The performance of essentially any program will improve if it is compiled, executed with profiling, and the results fed back into the compiler for a second pass. The code paths which are actually used will be more aggressively optimized, loops unrolled to exactly the right degree, and the hot instruction paths arranged to maximize I$ hits.
All good stuff, yet it is almost never done because it is annoying to go through so many steps to build a binary.
This is the advantage of running the bytecode for a while before compiling it to native code: profiling information is automatically available. The result after Just-In-Time compilation is highly optimized native code for the specific data the program is processing.
Being able to run the bytecode also enables more aggressive native optimization than a static compiler could safely use. For example if one of the arguments to a function is noted to always be NULL, all handling for that argument can simply be omitted from the native code. There will be a brief validity check of the arguments in the function prologue, if that argument is not NULL the VM aborts back to the bytecode and starts profiling again.
Bytecode creates an extra level of indirection.
The advantages of this extra level of indirection are:
Platform independence
Can create any number of programming languages (syntax) and have them compile down to the same bytecode.
Could easily create cross language converters
x86, x64, and IA64 no longer need to be compiled as seperate binaries. Only the proper virtual machine needs to be installed.

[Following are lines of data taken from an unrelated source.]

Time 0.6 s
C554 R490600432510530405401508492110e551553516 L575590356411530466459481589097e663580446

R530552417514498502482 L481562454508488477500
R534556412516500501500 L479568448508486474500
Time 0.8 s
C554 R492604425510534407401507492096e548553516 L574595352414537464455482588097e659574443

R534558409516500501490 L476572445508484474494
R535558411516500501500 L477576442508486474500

Each OS simply needs to create a virtual machine and it will have support for the same program.
Just in time compilation allows you to update a program just by replacing a single patched source file. (Very beneficial for web pages)

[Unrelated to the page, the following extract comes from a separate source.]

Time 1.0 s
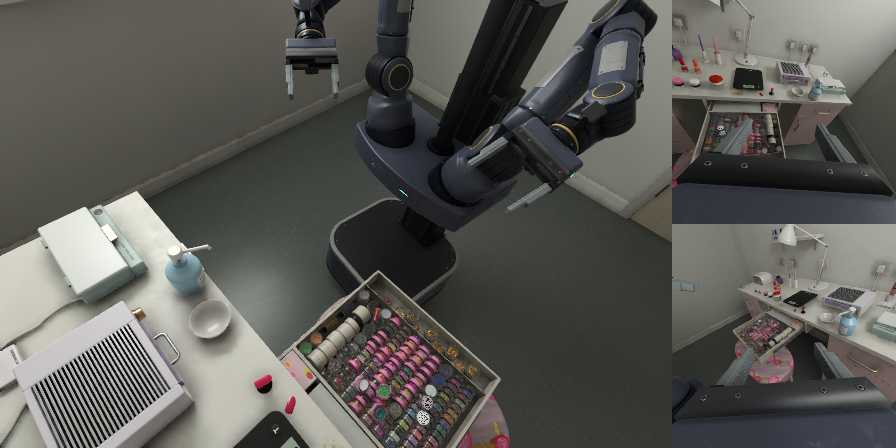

Some of the disadvantages:
Performance
Easier to decompile
All good answers, but my hot-button has been hit - performance.

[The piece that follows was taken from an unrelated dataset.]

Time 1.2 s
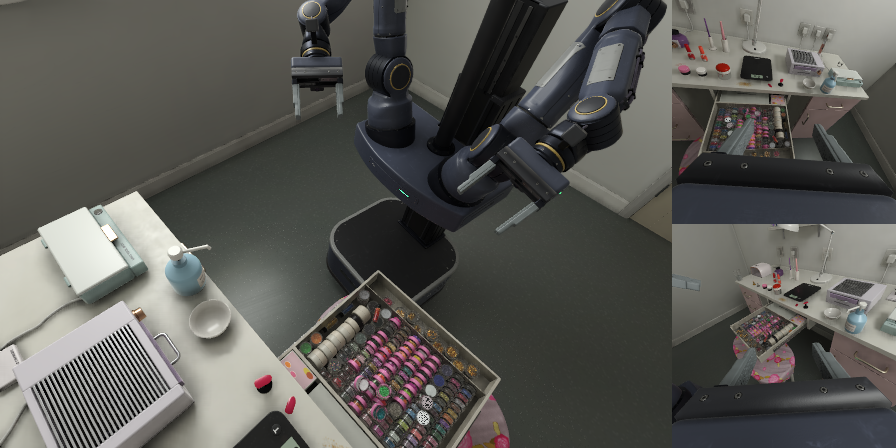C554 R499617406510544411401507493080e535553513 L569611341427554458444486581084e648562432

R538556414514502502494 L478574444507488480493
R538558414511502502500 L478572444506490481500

If the code being run spends all its time calling library/system routines - file operations, database operations, sending windows messages, then it doesn't matter very much if it's JITted, because most of the clock time is spent waiting for those lower-level operations to complete.
However, if the code contains things we usually call "algorithms", that have to be fast and don't spend much time calling functions, and if those are used often enough to be a performance problem, then JIT is very important.
I think you just answered your own question: platform independence. Platform-independent bytecode is produced and distributed to its target platform. When executed it's quickly compiled to native code either before execution begins, or simultaneously (Just In Time). The Java JVM and presumably the .NET runtimes operate on this principle.
Here: http://slashdot.org/developers/02/01/31/013247.shtml
Go see what the geeks of Slashdot have to say about it! Little dated, but very good comments!
Ideally you would have portable bytecode that compiles Just In Time to native code. I think the reason bytecode interpreters exist without JIT is due primarily to the practical fact that native code compilation adds complexity to a virtual machine. It takes time to build, debug, and maintain that additional component. Not everyone has the time or resources to make that commitment.
A secondary factor is safety. It's much easier to verify an interpreter won't crash than to guarantee the same for native code.
Third is performance. It can often take more time to generate machine code than to interpret bytecode for small pieces of code that only run once.
Portability and platform independence are probably the most notable advantages of bytecode over native code.